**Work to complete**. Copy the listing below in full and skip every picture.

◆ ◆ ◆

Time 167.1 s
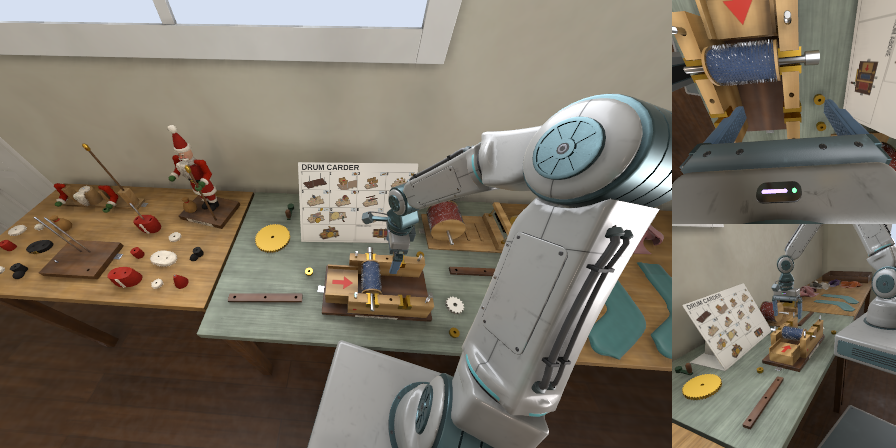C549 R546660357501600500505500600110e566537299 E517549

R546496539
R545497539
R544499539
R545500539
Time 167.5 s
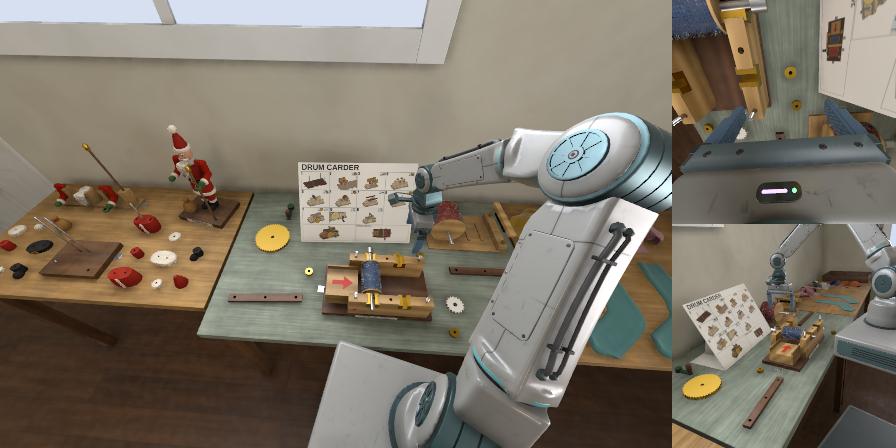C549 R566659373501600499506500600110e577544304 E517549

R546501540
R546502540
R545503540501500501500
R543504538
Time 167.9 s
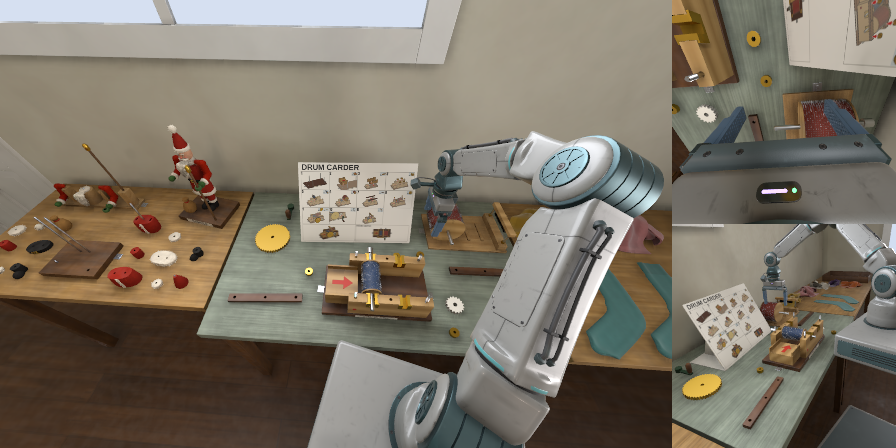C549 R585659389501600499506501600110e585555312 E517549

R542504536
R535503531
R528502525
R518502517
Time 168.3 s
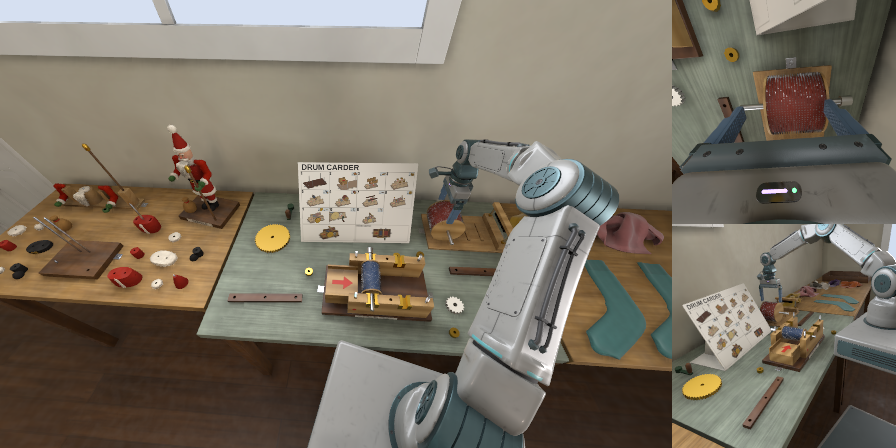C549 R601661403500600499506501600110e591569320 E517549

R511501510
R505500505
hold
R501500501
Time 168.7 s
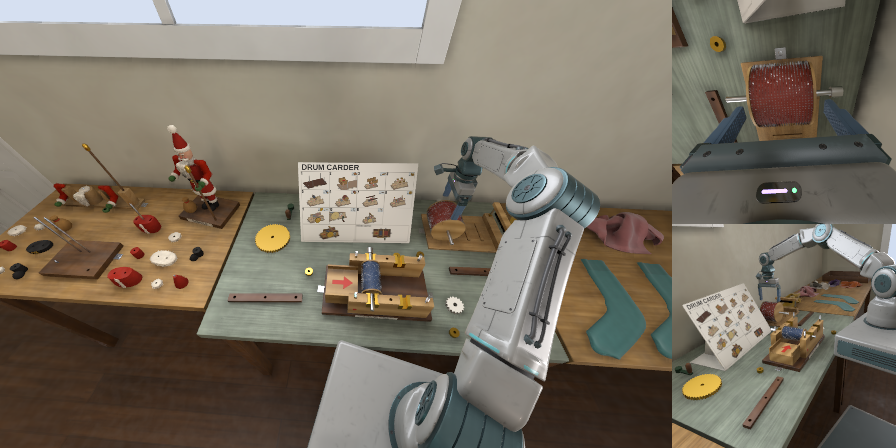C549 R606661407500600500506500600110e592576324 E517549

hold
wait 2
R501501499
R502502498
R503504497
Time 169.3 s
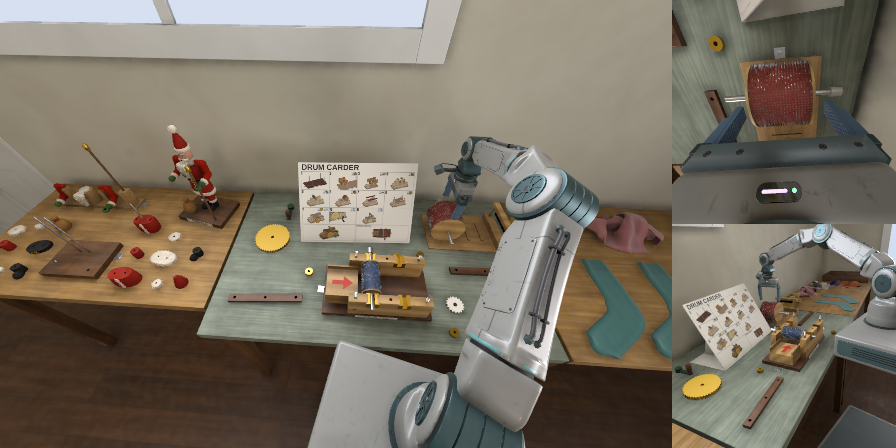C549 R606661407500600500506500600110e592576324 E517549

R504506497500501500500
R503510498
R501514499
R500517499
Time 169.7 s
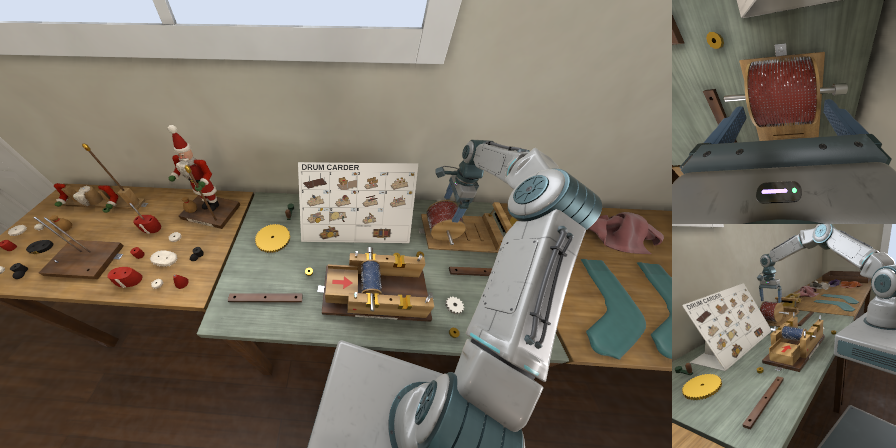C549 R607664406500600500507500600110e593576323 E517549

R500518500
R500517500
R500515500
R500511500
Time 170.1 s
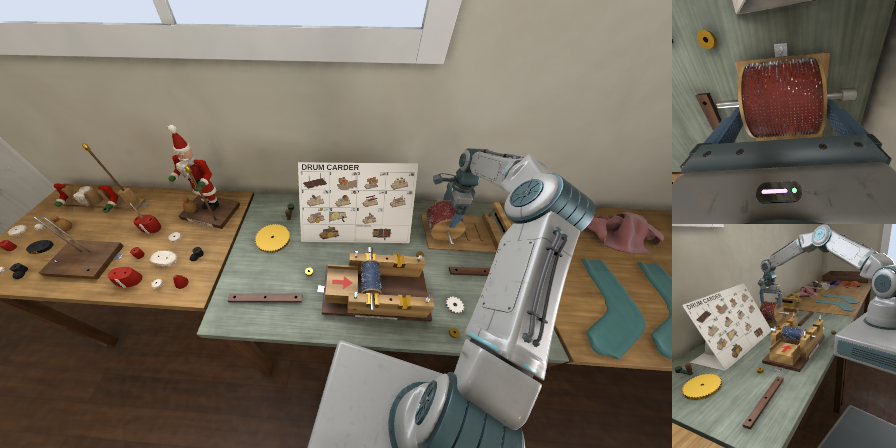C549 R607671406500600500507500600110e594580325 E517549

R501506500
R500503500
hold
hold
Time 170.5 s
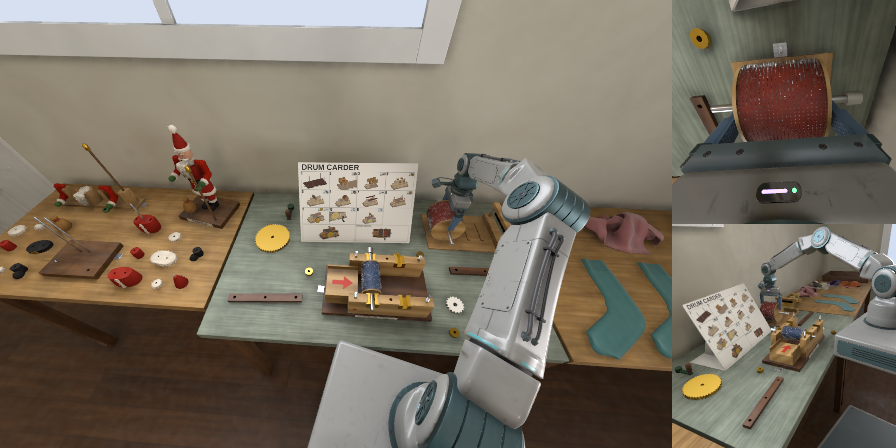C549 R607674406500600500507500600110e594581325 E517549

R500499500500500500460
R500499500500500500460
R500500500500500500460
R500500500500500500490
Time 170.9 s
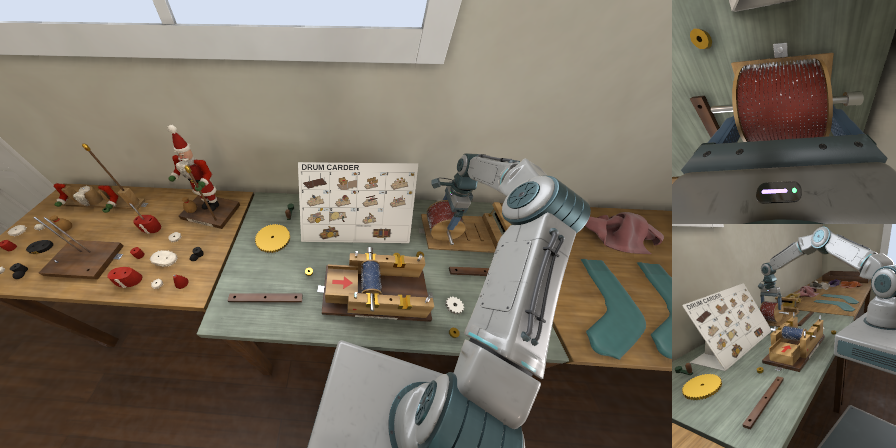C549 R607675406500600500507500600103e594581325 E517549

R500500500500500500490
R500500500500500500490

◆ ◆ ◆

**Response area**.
Time 167.1 s
C549 R546660357501600500505500600110e566537299 E517549

R546496539
R545497539
R544499539
R545500539
Time 167.5 s
C549 R566659373501600499506500600110e577544304 E517549

R546501540
R546502540
R545503540501500501500
R543504538
Time 167.9 s
C549 R585659389501600499506501600110e585555312 E517549

R542504536
R535503531
R528502525
R518502517
Time 168.3 s
C549 R601661403500600499506501600110e591569320 E517549

R511501510
R505500505
hold
R501500501
Time 168.7 s
C549 R606661407500600500506500600110e592576324 E517549

hold
wait 2
R501501499
R502502498
R503504497
Time 169.3 s
C549 R606661407500600500506500600110e592576324 E517549

R504506497500501500500
R503510498
R501514499
R500517499
Time 169.7 s
C549 R607664406500600500507500600110e593576323 E517549

R500518500
R500517500
R500515500
R500511500
Time 170.1 s
C549 R607671406500600500507500600110e594580325 E517549

R501506500
R500503500
hold
hold
Time 170.5 s
C549 R607674406500600500507500600110e594581325 E517549

R500499500500500500460
R500499500500500500460
R500500500500500500460
R500500500500500500490
Time 170.9 s
C549 R607675406500600500507500600103e594581325 E517549

R500500500500500500490
R500500500500500500490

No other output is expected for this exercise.